Financialand Wall Street layoffs have become a seemingly cyclical occurrence, but this time around the chilly winds blowing across Manhattan’s financial sector are causing the rest of the country’s economy to sneeze.
In the wake of the Wall Street meltdown, most notably the collapse of Bear Stearns and Lehman Brothers and Bank of America’s takeover of Merrill Lynch, one of the biggest unknowns in Manhattan proper is the amount of new sublease space that could flood the local office market.
According to Cushman & Wakefield’s third-quarter office report, an increase in sublease space forced rental rates down in Midtown Manhattan, where available sublease space increased 65% over third-quarter 2007. The average asking rent for Midtown sublease space fell to $78.01 per sq. ft., down 5% from $81.87 per sq. ft. at the end of the second quarter.
Nationwide, negative net absorption spiked in the third quarter to 18.2 million sq. ft., the highest level since the first quarter of 2002, according to New York-based research firm Reis.
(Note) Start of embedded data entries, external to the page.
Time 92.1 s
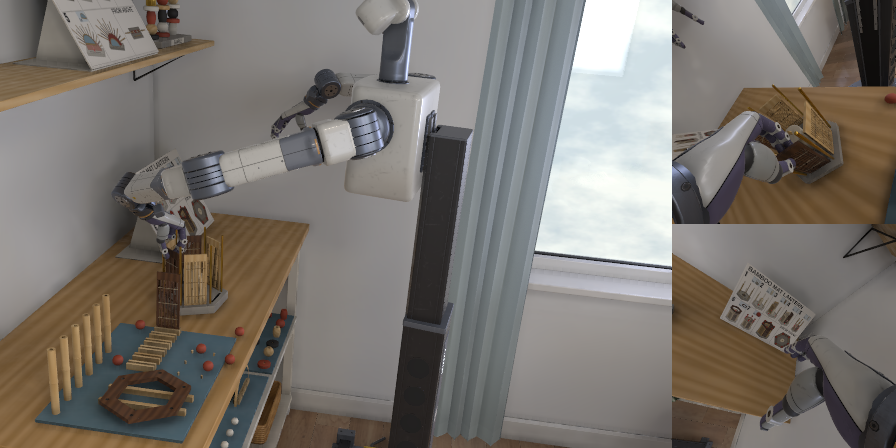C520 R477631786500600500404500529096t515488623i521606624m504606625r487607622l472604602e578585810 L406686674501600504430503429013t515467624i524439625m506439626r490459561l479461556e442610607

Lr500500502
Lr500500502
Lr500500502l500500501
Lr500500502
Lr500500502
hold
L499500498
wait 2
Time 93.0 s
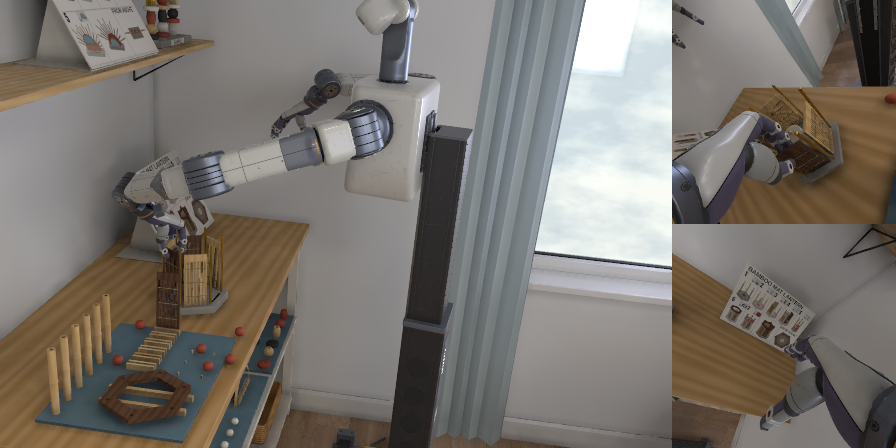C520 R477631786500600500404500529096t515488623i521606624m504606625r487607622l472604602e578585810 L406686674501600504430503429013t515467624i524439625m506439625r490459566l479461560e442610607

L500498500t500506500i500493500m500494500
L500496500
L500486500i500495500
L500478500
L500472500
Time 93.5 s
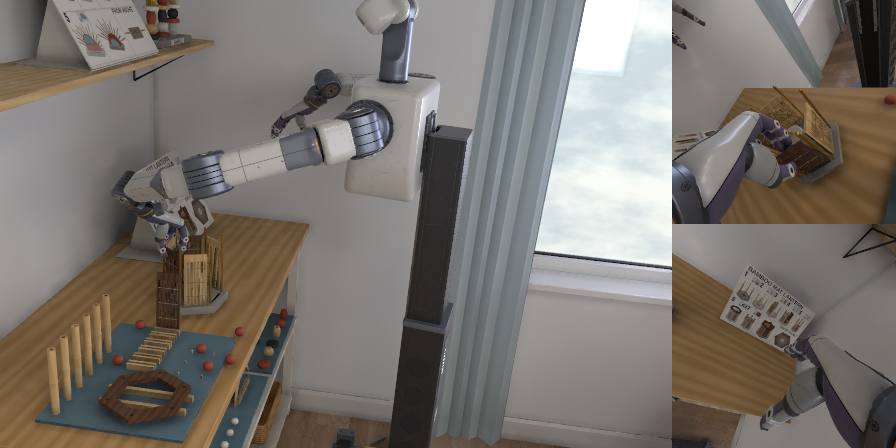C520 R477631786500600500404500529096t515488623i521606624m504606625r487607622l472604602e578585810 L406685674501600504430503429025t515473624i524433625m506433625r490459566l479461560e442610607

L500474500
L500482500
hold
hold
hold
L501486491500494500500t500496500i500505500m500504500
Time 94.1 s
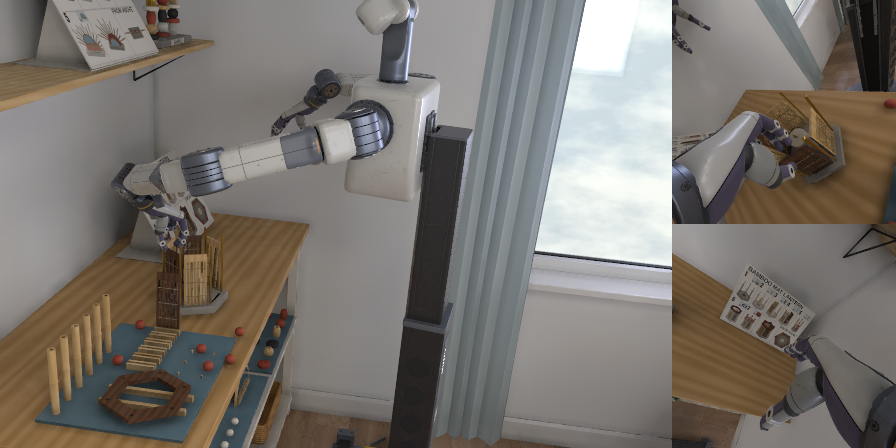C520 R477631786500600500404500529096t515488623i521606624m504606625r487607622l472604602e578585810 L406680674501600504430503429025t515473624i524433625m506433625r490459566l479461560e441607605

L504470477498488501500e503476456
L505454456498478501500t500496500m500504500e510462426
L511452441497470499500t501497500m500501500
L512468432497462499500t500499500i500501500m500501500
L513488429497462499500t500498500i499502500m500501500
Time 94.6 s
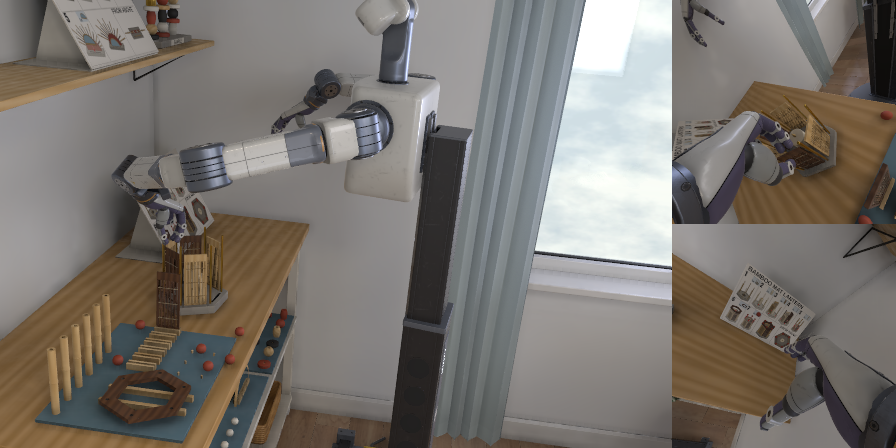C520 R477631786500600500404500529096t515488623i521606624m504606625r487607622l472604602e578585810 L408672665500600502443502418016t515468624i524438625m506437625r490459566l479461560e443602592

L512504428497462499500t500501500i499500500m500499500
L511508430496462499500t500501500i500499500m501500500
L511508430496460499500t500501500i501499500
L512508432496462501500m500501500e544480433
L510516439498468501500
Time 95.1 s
Add in 11.5 million sq. ft. of new building completions, and the national vacancy rate rose 50 basis points over the second quarter to 13.6%, the largest single quarterly jump since the second quarter of 2002. The national vacancy rate is now more than a full percentage point higher than the third quarter of 2007.
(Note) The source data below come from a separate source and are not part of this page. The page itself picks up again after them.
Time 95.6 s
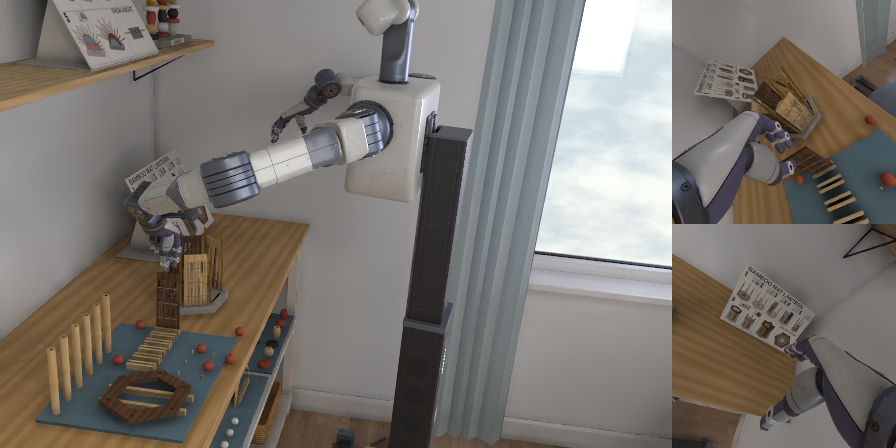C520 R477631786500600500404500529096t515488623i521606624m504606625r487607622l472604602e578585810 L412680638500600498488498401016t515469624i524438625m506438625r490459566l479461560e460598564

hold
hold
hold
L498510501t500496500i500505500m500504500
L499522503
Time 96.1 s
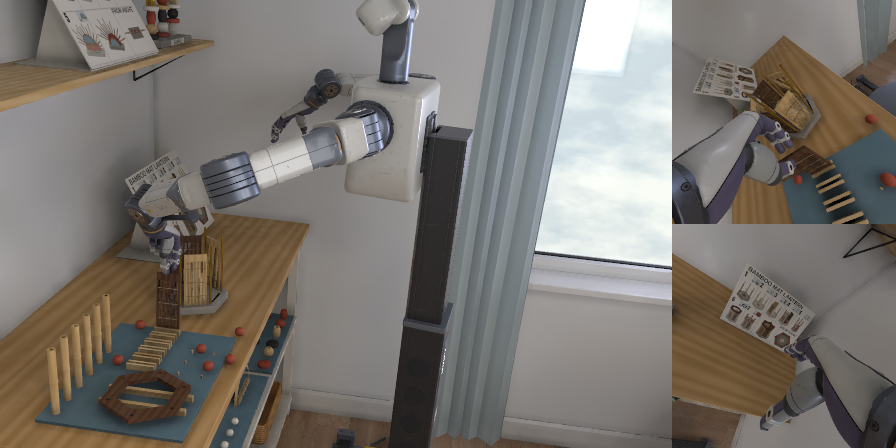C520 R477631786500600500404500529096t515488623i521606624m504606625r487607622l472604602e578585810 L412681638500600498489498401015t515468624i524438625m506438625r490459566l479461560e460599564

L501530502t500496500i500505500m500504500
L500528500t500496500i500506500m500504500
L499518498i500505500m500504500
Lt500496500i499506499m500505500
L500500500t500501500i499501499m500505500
More worrisome, the failing metrics are not limited to the largest office markets. According to Reis, the office vacancy rate increased in 64 of the 79 metropolitan areas it tracks. Only 11 of the nation's primary markets showed improvement in occupancy, while the vacancy rate was unchanged in only two markets.
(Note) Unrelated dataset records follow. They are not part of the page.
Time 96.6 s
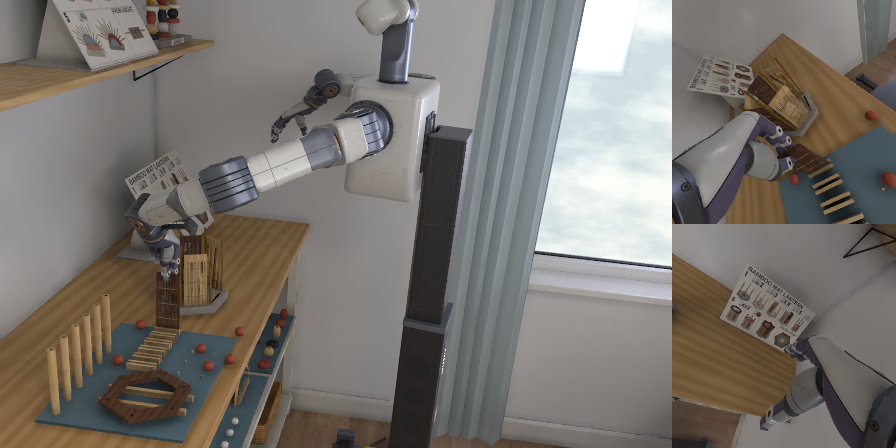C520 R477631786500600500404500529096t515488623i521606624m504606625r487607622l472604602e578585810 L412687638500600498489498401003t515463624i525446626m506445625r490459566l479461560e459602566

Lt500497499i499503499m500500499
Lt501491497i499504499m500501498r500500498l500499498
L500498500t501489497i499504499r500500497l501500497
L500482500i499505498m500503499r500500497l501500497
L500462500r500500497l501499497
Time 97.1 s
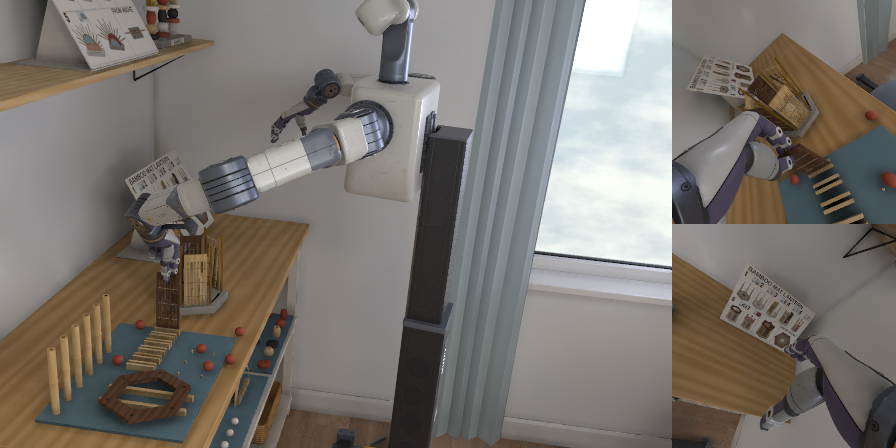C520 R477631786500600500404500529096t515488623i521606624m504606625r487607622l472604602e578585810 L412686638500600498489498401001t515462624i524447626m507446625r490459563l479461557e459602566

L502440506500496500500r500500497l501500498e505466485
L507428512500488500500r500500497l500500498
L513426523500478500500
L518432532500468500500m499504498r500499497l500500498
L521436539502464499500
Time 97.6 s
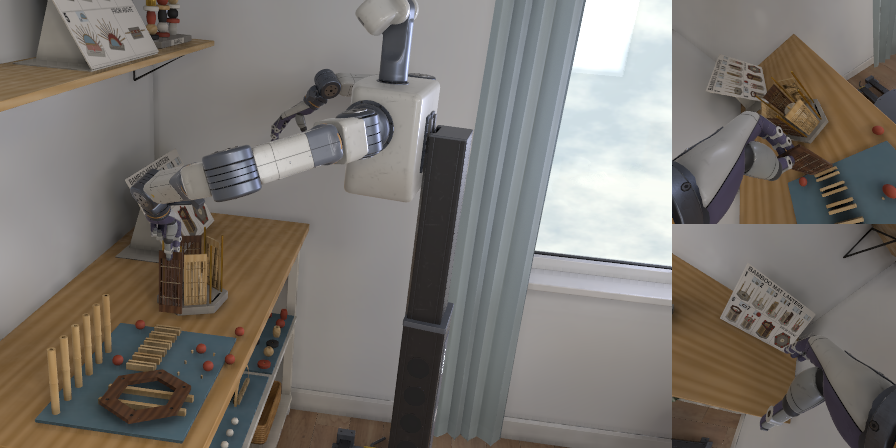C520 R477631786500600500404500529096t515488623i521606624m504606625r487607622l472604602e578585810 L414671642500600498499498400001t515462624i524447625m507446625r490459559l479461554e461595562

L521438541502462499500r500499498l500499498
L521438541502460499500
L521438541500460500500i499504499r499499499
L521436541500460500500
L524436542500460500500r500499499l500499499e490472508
These trends are part and parcel of a weaker overall U.S. economy, dragged down by a lack of credit and spending cutbacks by businesses and consumers. The labor market shed 159,000 payroll jobs in September, the largest loss since March 2003 and the ninth consecutive monthly drop and the largest drop in five years.
And Grubb & Ellis senior vice president and chief economist Robert Bach believes that more job losses are imminent, translating into less tenant demand for commercial space over the next few quarters.
The signs are already ominous. Metro Atlanta is projected to lose 20,600 jobs by the end of 2008, according to Georgia State University’s Economic Forecasting Center. That type of loss will test the historically strong Buckhead market, for example, which has some 2 million sq. ft. of new office space underand set to deliver over the next 15 months.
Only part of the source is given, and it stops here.